3 minute read

TOGETHER WE’RE BETTER

These food duos can help your heart health grow exponentially

When it comes to heart health, food can be your best medicine. But protecting this vital organ goes beyond avoiding unhealthy foods. To slash your risk of heart woes, it’s also important to up your intake of foods that are full of the nutrients and other compounds, such as antioxidants, that research shows can help keep your ticker beating strong for years to come.

Advertisement

Spinach and avocado

We now know a lot more about how to prevent cardiovascular disease, including both heart attacks and strokes, and it’s clear that healthy eating and living (such as getting plenty of exercise!) can make a huge difference.

There are certain foods that, instead of taking a solo adventure to improve our heart health, seem to perform better when set free to mingle. This is called food synergy: where the benefits of two or more foods eaten together can be greater than the sum of their parts. When working in unison, they amplify their nutritional benefits.

While researchers have only just begun to untangle all the super combinations, these good-chemistry eats and sips can pack outsize benefits for the well-being of your heart.

Dark leafy greens such as spinach and kale are already nutritional heavy hitters, but if you really want to reap their rewards, make sure to fatten them up. Research shows that consuming foods such as kale, tomatoes, and carrots—good sources of carotenoid antioxidants including lycopene and beta carotene—with a dietary source of fat, such as avocado, can increase how much of these heart-friendly plant compounds we absorb. The reason is simple: antioxidants such as lutein, lycopene, and beta carotene, which work to fend off the cell-damaging effects of free radicals to help protect heart health and promote healthier aging, are fat soluble, so they are better absorbed when consumed along with a source of dietary fat. The upshot is that whenever colourful veggies are on your plate, make sure to fatten them up with healthy fat sources, including olive oil, avocado, nuts, or seeds.

Kind-hearted

A recent study found that consuming avocado daily can help lower levels of LDL (bad) cholesterol—particularly a form of LDL cholesterol that is especially detrimental to heart health. Researchers credit some of this benefit to the antioxidants, including lutein, found in avocado.

Turmeric and black pepper

While turmeric is increasingly being studied for its heart-benefitting, lipid-lowering, and anti-inflammatory powers, we don’t absorb its main bioactive compound, curcumin, into the bloodstream very well.

The good news is that a chemical found in black pepper called piperine can greatly bolster our ability to take up curcumin. Piperine could make it easier for curcumin to pass through the intestinal wall and into your bloodstream.
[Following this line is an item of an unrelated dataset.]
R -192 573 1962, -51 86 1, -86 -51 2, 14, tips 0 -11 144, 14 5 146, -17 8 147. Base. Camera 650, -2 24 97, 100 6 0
So, whenever you add the golden spice to curries, soups, sauces, and scrambled eggs, don’t forget to also include a few twists of the pepper grinder.

Kind-hearted

Research shows that when people who are at risk for heart disease consumed higher amounts of spices such as turmeric for a month, they tested lower in levels of pro-inflammatory compounds, including cytokines.

Oats and berries

Because iron is vital to transporting oxygen throughout the body to tissues, including your heart, it’s best to make sure your iron stores are well stocked. (Correcting an iron deficiency or anemia is important to improving heart function.)

A recent study linked iron deficiency with a 24 percent higher risk of heart disease and a 26 percent higher risk of death due to cardiovascular disease compared with not having an iron deficiency.

Of course, a hunk of steak is a good source of the mineral, but you can also get iron from plant-based foods such as oats, beans, lentils, tofu, fortified cereals, and spinach. There’s a catch, though: only 2 to 20 percent of the iron found in plant foods, called non-heme iron, makes its way from your digestive tract into your blood.

Mother Nature can lend a helping hand in the form of vitamin C (ascorbic acid)—present in berries, bell pepper, tomatoes, broccoli, and citrus, to name a few—which converts plant-based iron into a form that is more readily absorbed.

That makes it a good idea to top a steamy bowl of oatmeal with blueberries, load up a pot of bean-based chili with chopped peppers, and serve tofu with a side of broccoli. As a bonus, oats are rich in beta-glucan fibre that can help improve cholesterol numbers.

In addition, one study found that women aged 25 through 42 who ate more than three servings of blueberries and strawberries a week had a 32 percent lower risk of heart attack compared with those who ate less.

Kind-hearted

According to a recent study, women who ate ironfortified cereal with kiwi fruit, which is especially rich in vitamin C, were able to raise their iron levels.